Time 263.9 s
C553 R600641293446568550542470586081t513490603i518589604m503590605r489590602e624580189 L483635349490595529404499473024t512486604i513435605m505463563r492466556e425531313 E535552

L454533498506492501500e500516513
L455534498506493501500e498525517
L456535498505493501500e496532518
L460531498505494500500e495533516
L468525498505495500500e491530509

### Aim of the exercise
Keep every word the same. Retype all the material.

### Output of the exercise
Time 263.9 s
C553 R600641293446568550542470586081t513490603i518589604m503590605r489590602e624580189 L483635349490595529404499473024t512486604i513435605m505463563r492466556e425531313 E535552

L454533498506492501500e500516513
L455534498506493501500e498525517
L456535498505493501500e496532518
L460531498505494500500e495533516
L468525498505495500500e491530509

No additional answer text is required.